I have 2 DFs that have different sizes, something like:
DF1:
Metric Market BSegment MSegment Category Num Den Period
KPI1 GA PS Comm BF 20 100 202201
KPI1 CE PR Cons BF 70 128 202201
KPI2 NWE PR Cons On 12 389 202203
.
.
.
KPI20 ISE PS Cons On 80 288 202204
KPI30 GA PS Comm BF 32 85 202204
DF2:
Metric Market BSegment MSegment Category StartPeriod EndPeriod Goal
KPI1 * PS Comm BF 202201 202205 5
KPI1 * PR Cons BF 202201 202205 10
KPI2 NWE PR * On 202112 202203 60
.
.
.
KPI2 ISE PS * On 202112 202203 40
KPI3 GA PS Comm BF 202201 202206 22
KPI3 CE PS Comm BF 202201 202206 26
KPI3 NWE PS Comm BF 202201 202206 20
I am trying to get a new column in DF1 where I bring the values of the 'Goal' column in DF2 when the other columns are matchig. The main problem is that in DF2, in order to not repeat the same line multiple times, when a goal is applied, for example, to all markets instead of a line per market it states '*'.
Also there could be metrics in DF1 that are not appearing in DF2 as there are no goals.

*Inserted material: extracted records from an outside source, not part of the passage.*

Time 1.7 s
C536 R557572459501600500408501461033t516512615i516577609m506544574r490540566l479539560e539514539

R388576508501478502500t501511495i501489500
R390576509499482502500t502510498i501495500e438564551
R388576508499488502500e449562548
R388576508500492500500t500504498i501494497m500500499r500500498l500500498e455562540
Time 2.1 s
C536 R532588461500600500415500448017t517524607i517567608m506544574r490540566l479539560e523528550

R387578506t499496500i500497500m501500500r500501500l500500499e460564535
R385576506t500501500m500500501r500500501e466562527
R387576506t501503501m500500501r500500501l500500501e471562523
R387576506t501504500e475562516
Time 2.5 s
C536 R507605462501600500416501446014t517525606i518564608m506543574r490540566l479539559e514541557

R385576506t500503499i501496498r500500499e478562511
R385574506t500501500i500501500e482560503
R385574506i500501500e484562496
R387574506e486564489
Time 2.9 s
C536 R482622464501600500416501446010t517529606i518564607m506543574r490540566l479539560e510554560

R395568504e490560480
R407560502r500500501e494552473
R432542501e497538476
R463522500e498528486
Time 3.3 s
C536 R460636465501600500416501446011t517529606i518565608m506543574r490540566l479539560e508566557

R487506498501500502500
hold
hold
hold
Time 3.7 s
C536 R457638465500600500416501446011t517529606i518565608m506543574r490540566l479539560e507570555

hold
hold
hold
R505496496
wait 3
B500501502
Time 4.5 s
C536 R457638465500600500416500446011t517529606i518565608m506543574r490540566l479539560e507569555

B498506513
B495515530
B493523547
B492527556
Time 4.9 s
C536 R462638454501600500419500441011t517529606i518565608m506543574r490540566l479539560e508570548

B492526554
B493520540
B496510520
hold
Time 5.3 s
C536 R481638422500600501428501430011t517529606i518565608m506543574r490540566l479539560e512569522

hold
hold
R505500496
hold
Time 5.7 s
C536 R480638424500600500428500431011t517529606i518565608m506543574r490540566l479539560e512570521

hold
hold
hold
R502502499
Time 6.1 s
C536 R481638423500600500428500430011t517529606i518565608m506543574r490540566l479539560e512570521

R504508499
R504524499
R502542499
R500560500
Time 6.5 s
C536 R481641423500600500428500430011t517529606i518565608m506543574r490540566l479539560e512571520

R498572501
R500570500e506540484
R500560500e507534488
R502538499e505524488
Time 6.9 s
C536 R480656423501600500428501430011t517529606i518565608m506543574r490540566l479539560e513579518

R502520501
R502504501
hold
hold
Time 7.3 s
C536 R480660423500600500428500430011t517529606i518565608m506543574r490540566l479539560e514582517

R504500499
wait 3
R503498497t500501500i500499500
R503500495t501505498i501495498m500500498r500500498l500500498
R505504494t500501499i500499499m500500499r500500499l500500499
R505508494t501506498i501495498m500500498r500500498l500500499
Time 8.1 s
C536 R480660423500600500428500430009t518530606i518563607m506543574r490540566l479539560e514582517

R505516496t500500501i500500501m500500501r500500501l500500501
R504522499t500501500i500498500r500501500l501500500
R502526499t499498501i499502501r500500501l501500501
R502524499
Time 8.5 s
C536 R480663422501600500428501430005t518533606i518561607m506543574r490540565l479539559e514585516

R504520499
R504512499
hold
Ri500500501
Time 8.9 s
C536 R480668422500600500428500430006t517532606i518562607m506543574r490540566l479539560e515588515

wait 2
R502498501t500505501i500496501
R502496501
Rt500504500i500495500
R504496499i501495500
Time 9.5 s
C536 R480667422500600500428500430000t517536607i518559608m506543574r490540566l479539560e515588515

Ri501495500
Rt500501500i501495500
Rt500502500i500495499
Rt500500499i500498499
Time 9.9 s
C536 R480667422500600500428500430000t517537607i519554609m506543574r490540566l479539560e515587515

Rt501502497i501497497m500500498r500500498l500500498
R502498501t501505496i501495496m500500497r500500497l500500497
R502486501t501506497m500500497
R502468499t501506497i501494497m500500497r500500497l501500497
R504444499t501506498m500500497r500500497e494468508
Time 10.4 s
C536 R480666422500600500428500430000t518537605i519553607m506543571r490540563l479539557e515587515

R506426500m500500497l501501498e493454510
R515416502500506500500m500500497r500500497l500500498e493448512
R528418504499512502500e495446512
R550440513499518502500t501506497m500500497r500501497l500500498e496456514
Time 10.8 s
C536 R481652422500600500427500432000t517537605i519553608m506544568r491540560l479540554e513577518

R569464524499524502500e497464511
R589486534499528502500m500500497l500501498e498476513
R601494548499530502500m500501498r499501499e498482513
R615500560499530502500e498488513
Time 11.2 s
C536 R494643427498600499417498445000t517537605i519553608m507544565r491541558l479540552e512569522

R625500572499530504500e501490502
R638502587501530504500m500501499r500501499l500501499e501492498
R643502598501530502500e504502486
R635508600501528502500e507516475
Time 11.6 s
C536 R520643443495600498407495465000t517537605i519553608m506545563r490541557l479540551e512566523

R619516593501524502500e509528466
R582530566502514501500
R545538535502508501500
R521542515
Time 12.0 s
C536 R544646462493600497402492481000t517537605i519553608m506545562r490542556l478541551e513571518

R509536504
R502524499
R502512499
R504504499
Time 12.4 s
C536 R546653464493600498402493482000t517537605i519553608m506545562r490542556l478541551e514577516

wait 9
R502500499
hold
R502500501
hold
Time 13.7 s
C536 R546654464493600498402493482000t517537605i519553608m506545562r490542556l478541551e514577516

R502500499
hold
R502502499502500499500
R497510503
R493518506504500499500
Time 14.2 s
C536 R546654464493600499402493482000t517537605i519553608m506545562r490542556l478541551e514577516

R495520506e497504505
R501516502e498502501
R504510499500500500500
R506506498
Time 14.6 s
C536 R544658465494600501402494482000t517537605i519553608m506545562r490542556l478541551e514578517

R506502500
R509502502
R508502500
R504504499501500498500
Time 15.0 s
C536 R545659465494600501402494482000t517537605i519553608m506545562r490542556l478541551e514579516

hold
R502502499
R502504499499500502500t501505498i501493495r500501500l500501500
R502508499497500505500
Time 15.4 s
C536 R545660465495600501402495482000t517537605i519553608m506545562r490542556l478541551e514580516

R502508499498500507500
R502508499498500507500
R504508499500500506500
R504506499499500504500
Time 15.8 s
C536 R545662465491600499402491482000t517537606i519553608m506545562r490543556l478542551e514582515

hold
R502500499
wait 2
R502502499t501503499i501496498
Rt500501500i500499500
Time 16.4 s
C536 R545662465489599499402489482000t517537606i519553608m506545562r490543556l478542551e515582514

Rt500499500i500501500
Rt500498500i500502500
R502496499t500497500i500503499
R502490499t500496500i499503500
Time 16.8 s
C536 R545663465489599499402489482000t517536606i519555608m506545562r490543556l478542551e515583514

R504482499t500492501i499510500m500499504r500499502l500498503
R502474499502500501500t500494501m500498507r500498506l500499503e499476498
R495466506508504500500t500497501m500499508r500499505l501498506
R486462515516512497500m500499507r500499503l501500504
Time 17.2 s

The logic would be something like:
(df1['Metric'] == df2['Metric']) &
(df1['Market'] == df2['Market'] | df2['Market'] == '*') &
(df1['BSegment'] == df2['BSegment'] | df2['BSegment'] == '*') &
(df1['MSegment'] == df2['MSegment'] | df2['MSegment'] == '*') &
(df1['Category'] == df2['Category'] | df2['Category'] == '*') &
(df2['StartPeriod'] <= df1['Period'] <= df2['EndPeriod'] )
I've tried with np.where and np.select as:
df1['Numerator.Goal'] = (np.where((df1['Metric'] == df2['Metric']) &
(df1['Market'] == df2['Market'] | df2['Market'] == '*') &
(df1['BSegment'] == df2['BSegment'] | df2['BSegment'] == '*') &
(df1['MSegment'] == df2['MSegment'] | df2['MSegment'] == '*') &
(df1['Category'] == df2['Category'] | df2['Category'] == '*') &
(df2['StartPeriod'] <= df1['Period'] <= df2['EndPeriod'] ), df2['Goal'], np.nan))
--------
df1['Numerator.Goal'] = (np.select((df1['Metric'] == df2['Metric']) &
(df1['Market'] == df2['Market'] | df2['Market'] == '*') &
(df1['BSegment'] == df2['BSegment'] | df2['BSegment'] == '*') &
(df1['MSegment'] == df2['MSegment'] | df2['MSegment'] == '*') &
(df1['Category'] == df2['Category'] | df2['Category'] == '*') &
(df2['StartPeriod'] <= df1['Period'] <= df2['EndPeriod'] ), df2['Goal']))
but it ends up with a "ValueError: Can only compare identically-labeled Series objects"
I've think also on doing a .merge() but I havn't seen how to deal with the '*' symbol so I have not been successful at it.
By any chance, would you know how to accomplish this? Any help is appreciated!